The world doesn’t need me to slap words on another book for awhile and then shove it in a drawer. I already have over a half-dozen third-of-a-book scripts in my hard-drive. Some of them I know I’m not the person to finish (the thing with the barbarian gynecologist I can’t do yet…maybe in ten years…) and some aren’t worth finishing or would require more rewriting than I care to contemplate, but there’s still three or four or five that I could DO something with. The one Bluebeard story with the hedgehog, say, or the kid with the armadillo familiar, or maybe the thing with the goblins, because Kevin really wants to read the rest of that one.

That DO something might be “give it to my agent” or if she has no interest in it, it might be “release as e-book.”  I’m not gonna worry about that bit. I’m just gonna set myself the deadline and FINISH one of those suckers already.

So. NaNoFiMo. For those of us who don’t need to START another damn book, we need to knuckle down and finish one of the ones we’ve got.

*I say this as a person who’s had a character’s eye-color change ten times in three chapters. Do as I say, not as I do.

7 thoughts on “Nano…thing…mo.

  1. Uzuri says:

    Heheh, people seriously send in what they write in NaNoWriMo?

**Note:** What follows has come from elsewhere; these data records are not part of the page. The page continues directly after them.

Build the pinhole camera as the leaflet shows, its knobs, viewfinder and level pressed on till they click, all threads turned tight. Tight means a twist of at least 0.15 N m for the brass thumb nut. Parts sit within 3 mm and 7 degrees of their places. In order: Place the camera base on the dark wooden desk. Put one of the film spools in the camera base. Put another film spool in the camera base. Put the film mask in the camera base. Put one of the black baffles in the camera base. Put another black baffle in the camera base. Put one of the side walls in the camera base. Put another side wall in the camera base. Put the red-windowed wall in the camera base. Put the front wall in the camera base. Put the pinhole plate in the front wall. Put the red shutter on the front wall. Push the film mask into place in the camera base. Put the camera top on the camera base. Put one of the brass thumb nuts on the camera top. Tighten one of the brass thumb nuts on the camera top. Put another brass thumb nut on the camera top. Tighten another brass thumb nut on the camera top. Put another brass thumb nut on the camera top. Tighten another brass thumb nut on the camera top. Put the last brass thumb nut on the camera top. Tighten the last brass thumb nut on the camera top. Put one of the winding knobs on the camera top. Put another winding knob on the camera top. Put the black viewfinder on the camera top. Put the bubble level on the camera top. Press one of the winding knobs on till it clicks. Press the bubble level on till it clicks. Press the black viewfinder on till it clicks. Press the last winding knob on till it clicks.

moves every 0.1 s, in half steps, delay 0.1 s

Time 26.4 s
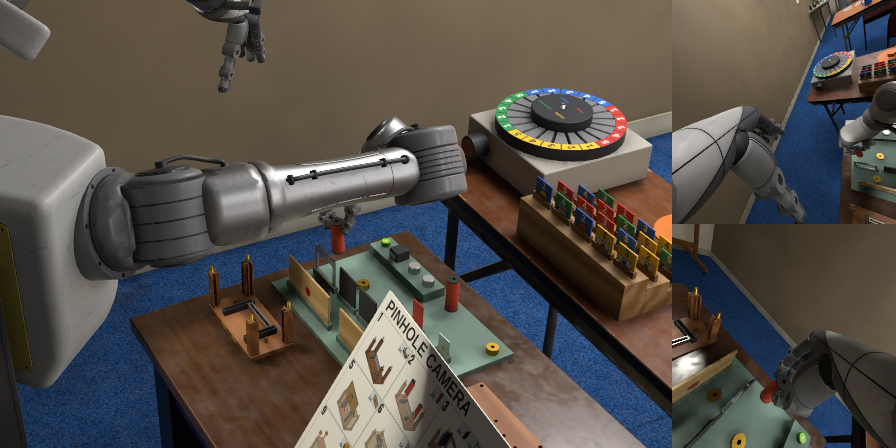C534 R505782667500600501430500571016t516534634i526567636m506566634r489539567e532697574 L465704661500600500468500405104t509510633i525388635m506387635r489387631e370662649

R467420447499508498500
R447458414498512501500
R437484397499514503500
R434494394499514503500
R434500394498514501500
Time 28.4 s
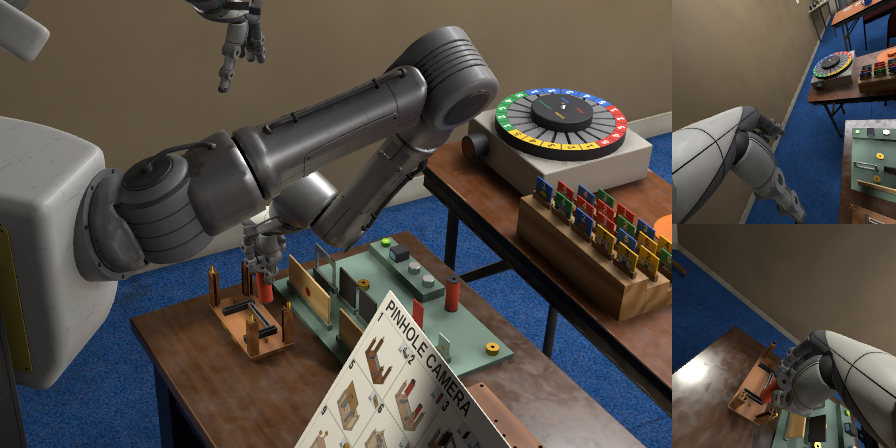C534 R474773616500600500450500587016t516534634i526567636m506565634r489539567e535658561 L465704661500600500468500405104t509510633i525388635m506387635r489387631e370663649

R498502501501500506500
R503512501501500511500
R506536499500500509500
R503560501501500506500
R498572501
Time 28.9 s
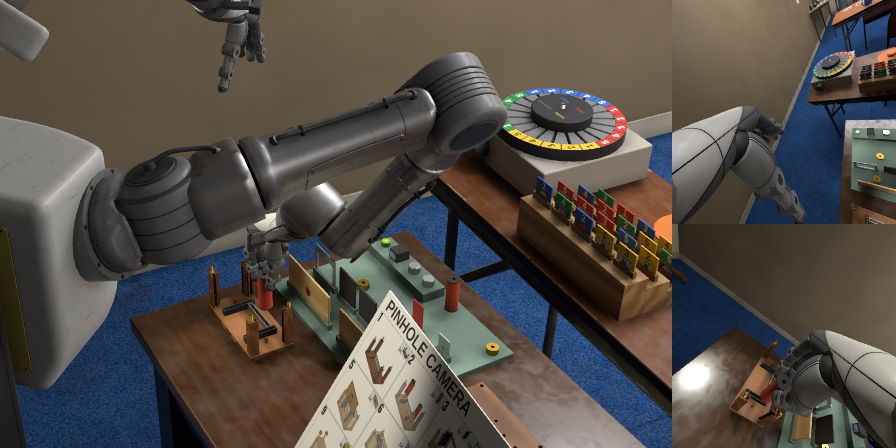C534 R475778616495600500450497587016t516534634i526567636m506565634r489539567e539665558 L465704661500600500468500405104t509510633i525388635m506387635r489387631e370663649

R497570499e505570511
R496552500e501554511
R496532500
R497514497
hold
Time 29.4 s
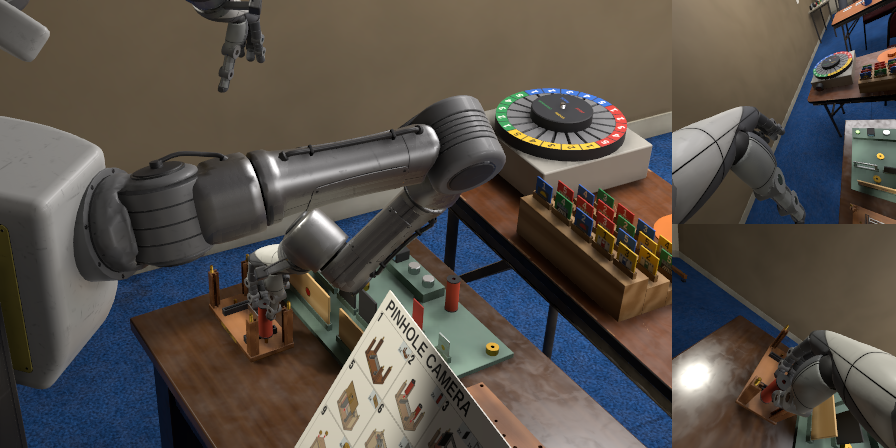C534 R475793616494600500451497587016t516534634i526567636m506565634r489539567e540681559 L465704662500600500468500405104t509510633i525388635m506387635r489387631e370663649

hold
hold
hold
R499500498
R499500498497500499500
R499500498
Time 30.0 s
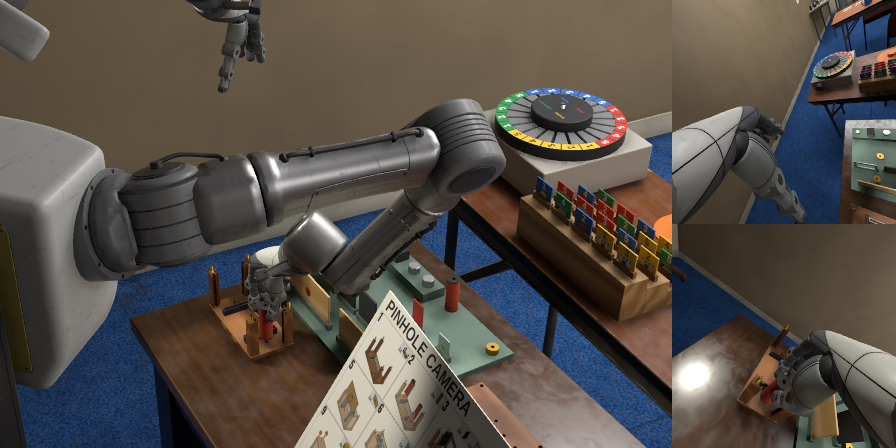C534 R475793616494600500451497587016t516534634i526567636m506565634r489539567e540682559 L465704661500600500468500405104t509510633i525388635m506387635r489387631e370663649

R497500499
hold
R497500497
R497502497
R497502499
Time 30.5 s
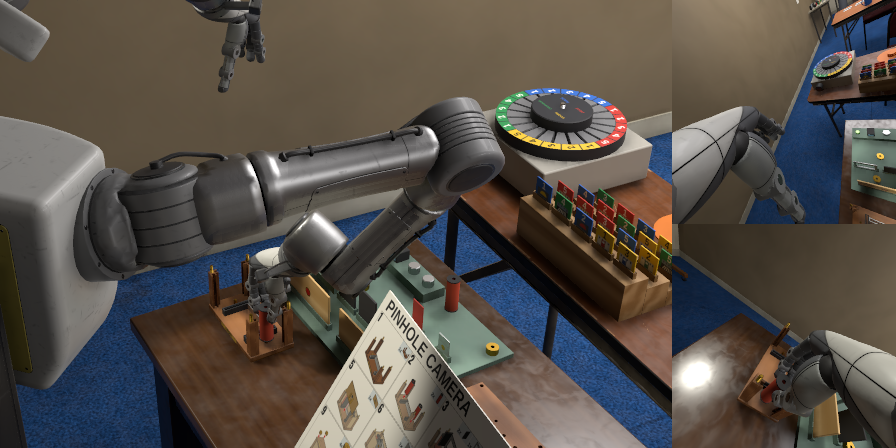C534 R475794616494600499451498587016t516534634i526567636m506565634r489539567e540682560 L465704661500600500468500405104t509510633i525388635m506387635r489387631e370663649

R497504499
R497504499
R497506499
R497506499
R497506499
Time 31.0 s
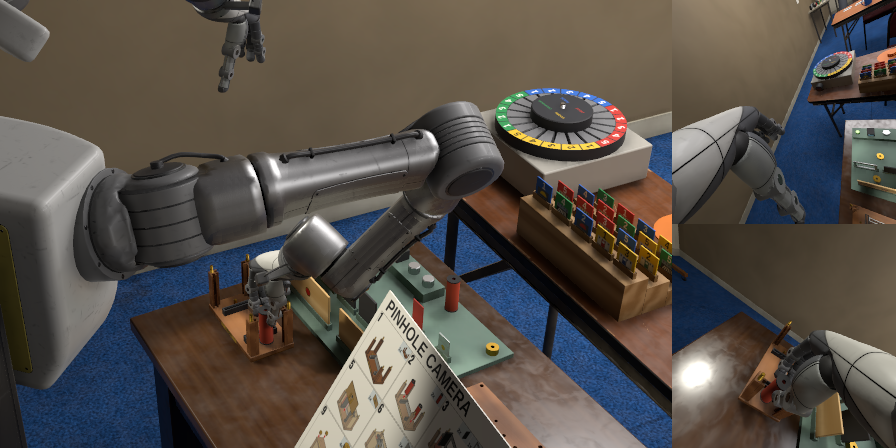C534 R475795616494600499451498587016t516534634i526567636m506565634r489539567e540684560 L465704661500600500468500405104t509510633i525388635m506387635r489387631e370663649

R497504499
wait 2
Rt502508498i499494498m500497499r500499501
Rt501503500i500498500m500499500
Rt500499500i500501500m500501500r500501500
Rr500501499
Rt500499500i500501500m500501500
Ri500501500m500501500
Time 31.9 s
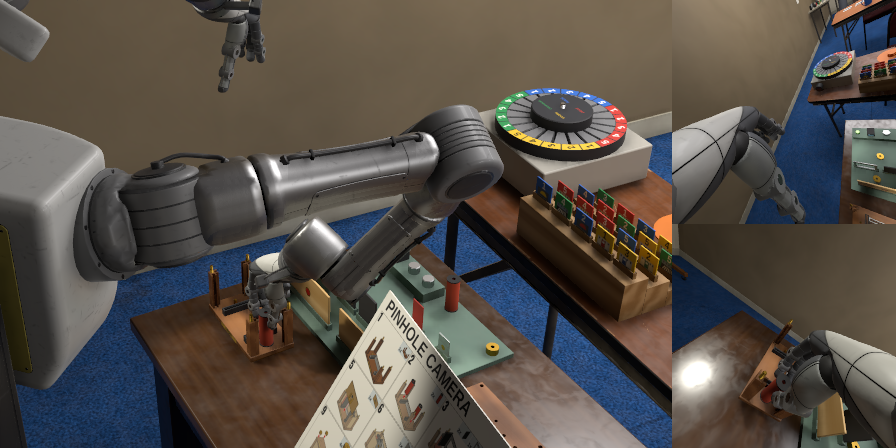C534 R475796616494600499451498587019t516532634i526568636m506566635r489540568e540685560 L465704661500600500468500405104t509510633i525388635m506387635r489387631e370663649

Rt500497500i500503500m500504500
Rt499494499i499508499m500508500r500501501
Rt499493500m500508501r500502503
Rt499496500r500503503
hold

    I’ve done NaNo twice, finished both times with time to spare, and I have a knack for writing somewhat intelligently even at speed, but even I’m not crazy enough to think that crap should be read by anyone paid to read things. Printed out and used in their restroom, perhaps, but not actually read. Not without at least a 6-year redaction plan first.

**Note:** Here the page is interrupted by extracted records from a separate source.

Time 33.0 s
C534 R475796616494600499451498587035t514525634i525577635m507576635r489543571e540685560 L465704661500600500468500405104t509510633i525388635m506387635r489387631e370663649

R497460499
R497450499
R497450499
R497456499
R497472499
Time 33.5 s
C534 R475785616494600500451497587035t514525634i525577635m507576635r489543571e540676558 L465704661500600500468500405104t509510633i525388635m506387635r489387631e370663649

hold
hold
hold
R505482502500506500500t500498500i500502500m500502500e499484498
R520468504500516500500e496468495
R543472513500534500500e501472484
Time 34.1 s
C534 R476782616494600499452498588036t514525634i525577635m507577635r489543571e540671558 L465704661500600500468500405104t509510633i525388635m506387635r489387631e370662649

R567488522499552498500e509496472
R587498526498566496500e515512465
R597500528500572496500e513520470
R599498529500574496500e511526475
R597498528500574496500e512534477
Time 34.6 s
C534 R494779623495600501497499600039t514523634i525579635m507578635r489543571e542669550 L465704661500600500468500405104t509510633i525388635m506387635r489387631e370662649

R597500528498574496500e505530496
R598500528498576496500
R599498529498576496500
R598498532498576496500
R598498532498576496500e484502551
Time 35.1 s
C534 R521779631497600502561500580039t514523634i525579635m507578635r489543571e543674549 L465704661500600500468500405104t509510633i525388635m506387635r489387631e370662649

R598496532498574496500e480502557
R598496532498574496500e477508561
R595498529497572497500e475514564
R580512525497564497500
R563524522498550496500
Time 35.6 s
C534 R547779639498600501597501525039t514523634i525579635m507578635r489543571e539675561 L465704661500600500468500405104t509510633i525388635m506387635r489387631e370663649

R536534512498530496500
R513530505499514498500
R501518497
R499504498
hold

    Good luck on finishing a book. And clever idea on encouraging people to do just that for NaNoWriMo.

  2. delighted says:

    To the first commenter,

    I think you’re confused. The people reading the slush pile at publishing houses? We’re interns. They don’t pay us to read anything. They expect us to show up and read it for free.

    And if my internship weren’t ending at the very beginning of December, I would be getting excited for that slush pile influx, because reading weird manuscripts/samples is actually one of my favorite things to do.

  3. Suzi McGowen says:

    I’m totally with you. I just realized that if I want to stick to my goal of finishing my revisions this year, I have to be done with my revisions in five weeks! Ulp. NaNoFiMo here I come!

  4. Larkie says:

    I agree! The only reason why I’ll still be doing NaNoWriMo and not NaNoFiMo is that I came up with a REALLY good idea for a book, and decided not to start it until November so that I’ll actually get something done about it while I’m still all hyped up.